Figuring out how to talk about antibiotic resistance—which you’ll be seeing discussed here a lot, since it’s the topic of my last book, an important part of my next book, and a central topic in my past blogging—is a difficult balancing act. On the one hand, antibiotic resistance is a true global threat: 23,000 people die in the United States each year from resistant infections, according to the CDC, and a UK project estimates that the toll in 2050 will be 10 million deaths worldwide. On the other hand, if you’re a casual reader, alerts on antibiotic resistance probably all blur together. How can you know when a warning to be wary of this infection is more or less worth listening to than a caution that we’re losing that drug?
It’s hard. I’ll try to provide guidance. (And will trust to my infectious-disease and public health readers to contribute their knowledge.) Meanwhile, this warning is worth listening to:
The Centers for Disease Control and Prevention has sounded the alarm on a common foodborne illness that has acquired a new and challenging type of drug resistance—and the discovery betrays the difficulty, not just of finding new treatments, but of tracking resistance as it moves around the world.
In its weekly bulletin, the Morbidity and Mortality Weekly Report or MMWR—which is probably the best-read publication that you have never heard of—the CDC describes the discovery of Shigella sonnei resistant to ciprofloxacin or Cipro, which was until now the go-to drug for treating it. Until very recently, almost all Shigella was susceptible to Cipro, but since last May, this newly resistant strain has caused 243 cases of illness in 32 states and also in Puerto Rico. Some of those cases were clusters—45 in Massachusetts, 25 in California, 18 in Pennsylvania—and some were outbreaks in specific groups: homeless people, and kids in day care.
Shigella is very common, with more than a half-million cases in the US every year; it’s an illness that exists only among people, and is passed person to person rather than originating in animals or meat the way Salmonella does. (“Person to person” means what public health people delicately call the “the fecal-oral” route. Or, bluntly, that because someone with the disease didn’t wash their hands well, and then touched a door knob that you subsequently turned or a lettuce leaf that you subsequently ate, you end up swallowing their fecal bacteria. Yep.)

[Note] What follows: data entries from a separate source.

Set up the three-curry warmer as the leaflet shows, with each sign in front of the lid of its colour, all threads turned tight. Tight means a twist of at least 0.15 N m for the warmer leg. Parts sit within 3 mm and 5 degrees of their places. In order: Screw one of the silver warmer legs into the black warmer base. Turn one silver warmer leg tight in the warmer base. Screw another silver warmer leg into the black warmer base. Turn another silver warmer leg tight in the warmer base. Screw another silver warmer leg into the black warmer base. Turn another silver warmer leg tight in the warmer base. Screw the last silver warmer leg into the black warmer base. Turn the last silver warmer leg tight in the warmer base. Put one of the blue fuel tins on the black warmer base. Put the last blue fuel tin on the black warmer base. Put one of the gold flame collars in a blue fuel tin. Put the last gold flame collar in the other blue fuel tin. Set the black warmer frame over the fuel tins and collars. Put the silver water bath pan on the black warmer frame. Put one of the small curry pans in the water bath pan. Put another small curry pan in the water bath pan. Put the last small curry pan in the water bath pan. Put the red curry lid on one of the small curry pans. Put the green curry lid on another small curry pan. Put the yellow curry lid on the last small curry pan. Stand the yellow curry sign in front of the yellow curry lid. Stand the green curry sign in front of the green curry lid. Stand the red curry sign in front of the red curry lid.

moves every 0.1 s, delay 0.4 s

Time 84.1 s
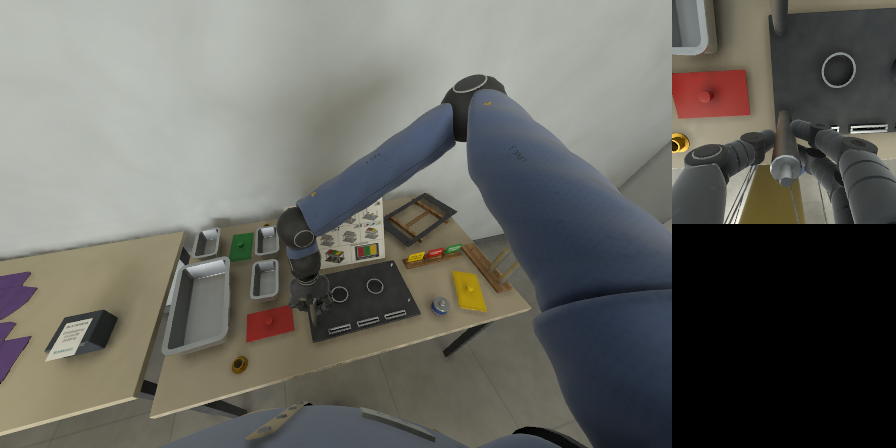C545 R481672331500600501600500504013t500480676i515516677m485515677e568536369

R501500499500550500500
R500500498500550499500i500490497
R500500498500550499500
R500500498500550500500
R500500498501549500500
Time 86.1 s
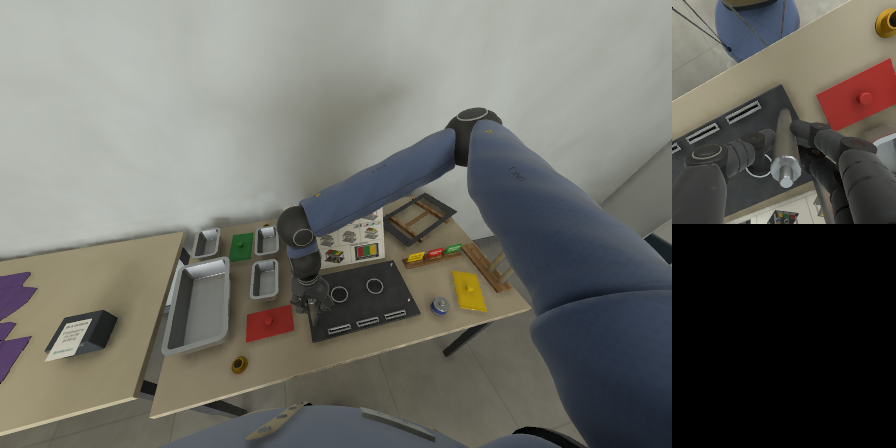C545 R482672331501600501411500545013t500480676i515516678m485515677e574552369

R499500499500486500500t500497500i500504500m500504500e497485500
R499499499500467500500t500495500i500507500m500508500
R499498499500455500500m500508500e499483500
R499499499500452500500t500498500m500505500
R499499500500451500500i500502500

It causes fever and bloody diarrhea, and though people who contract it often get better on their own, it is so unpleasant and so very contagious that antibiotics are often used to end the episode faster and reduce the chances of spreading the disease. “There’s a very small infectious dose—10 bacteria are sufficient to cause infection,” Dr. Anna Bowen of the CDC told me by phone. “It’s easy to get that infectious dose onto surfaces.” (For comparison, the infectious dose of the foodborne disease Campylobacter is about 500 organisms, and Salmonella infection can require more than 1,000.)

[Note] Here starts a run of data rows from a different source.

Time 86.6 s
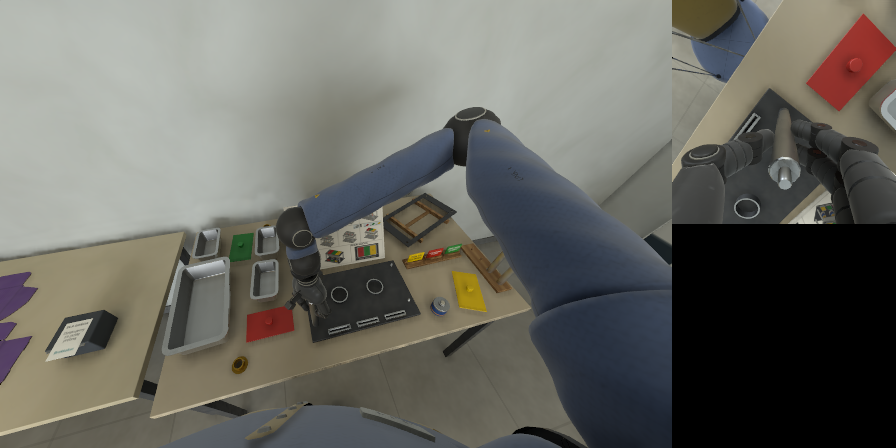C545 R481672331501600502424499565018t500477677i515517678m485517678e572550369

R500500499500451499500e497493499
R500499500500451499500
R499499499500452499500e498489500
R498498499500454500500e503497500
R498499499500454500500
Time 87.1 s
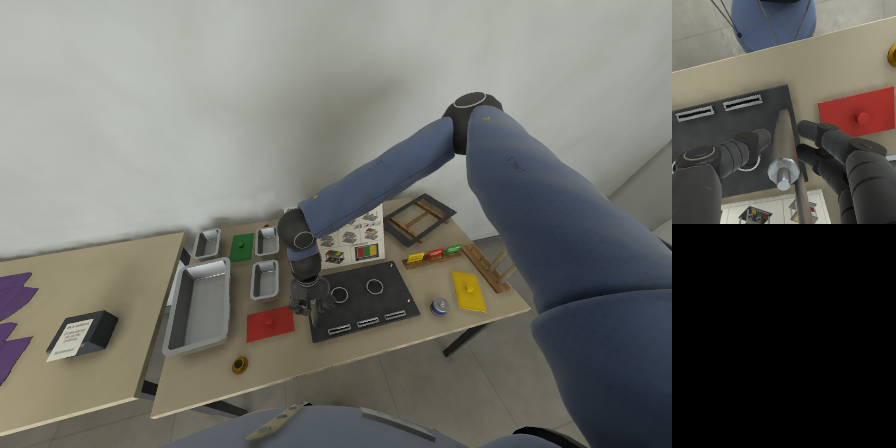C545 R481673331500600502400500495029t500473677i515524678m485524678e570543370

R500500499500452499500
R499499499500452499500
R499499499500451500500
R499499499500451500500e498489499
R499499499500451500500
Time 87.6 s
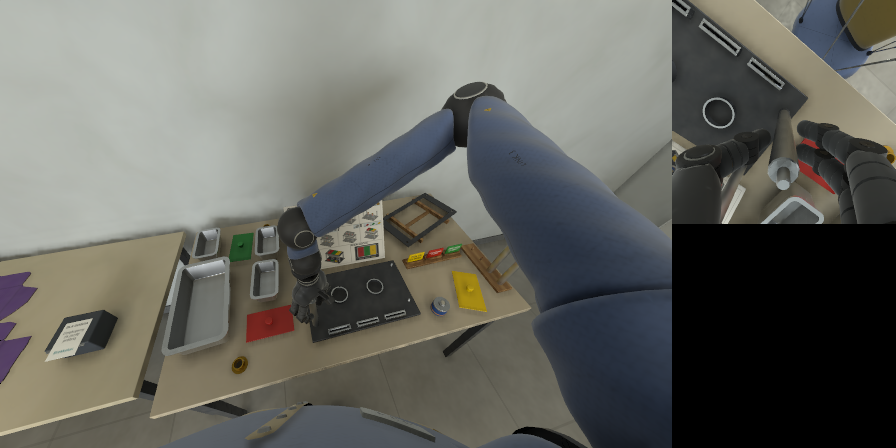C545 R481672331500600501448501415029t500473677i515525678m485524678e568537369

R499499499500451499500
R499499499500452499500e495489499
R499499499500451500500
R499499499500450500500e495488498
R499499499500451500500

If the bacteria don’t respond to the antibiotic given to cure a person’s case, then that person stays infectious longer, and the chances of outbreaks grows—and those outbreaks can become a significant hazard to public health. For instance: While investigating this new strain, the CDC identified a cluster of 95 cases among homeless people in San Francisco, who because of their living conditions have both obvious challenges maintaining good hygiene, and no choice about spending time in public places where they might pass the bacteria to others. “Other Shigella outbreaks we have followed over the years can reach to the multiple hundreds of people involved and can last for months and into years,” Bowen said.
Widespread outbreaks are problematic because Shigella can be a very serious illness, especially for anyone with a compromised immune system: the elderly, the very young, anyone living with HIV or undergoing cancer chemotherapy. And the changes in this strain make treatment more difficult; it has significant resistance to streptomycin, sulfa drugs, tetracycline and the drug combo known as Bactrim or Septra (trimethoprim/sulfamethoxazole or TMP-SMX) as well. “In this particular outbreak, 22 percent of patients were hospitalized,” Bowen said.

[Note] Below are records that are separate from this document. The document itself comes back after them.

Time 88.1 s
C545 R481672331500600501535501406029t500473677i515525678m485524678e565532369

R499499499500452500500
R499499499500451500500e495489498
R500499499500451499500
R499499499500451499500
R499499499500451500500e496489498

The final unsettling piece of this story is that molecular evidence gathered by the CDC and its state research partners (through a nationwide data-sharing network called PulseNet that I hope to talk about sometime) demonstrates that this resistant strain exists outside the US and was carried across borders repeatedly by travelers returning home. In an analysis of a subset of the cases, the strongest associations were to the Dominican Republic, India, and Morocco, places where access to antibiotics is less controlled than in the US, and where it’s therefore more likely that resistance will arise. (You can see those called out in the graphic above.)
This is an unsolvable vulnerability in public health: Gut carriage of organisms such as NDM, which originated in India several years ago, has allowed antibiotic resistance to spread internationally in a way that is difficult to detect or prevent. (Some hospitals in Europe check patients before admitting them, by conducting rectal swabs, but that’s not really going to work at Passport Control.) It’s a reminder that antibiotic resistance arising anywhere is a threat to people everywhere, and that it’s incumbent on all of us to use antibiotics conservatively, and to reserve them for when they are needed most.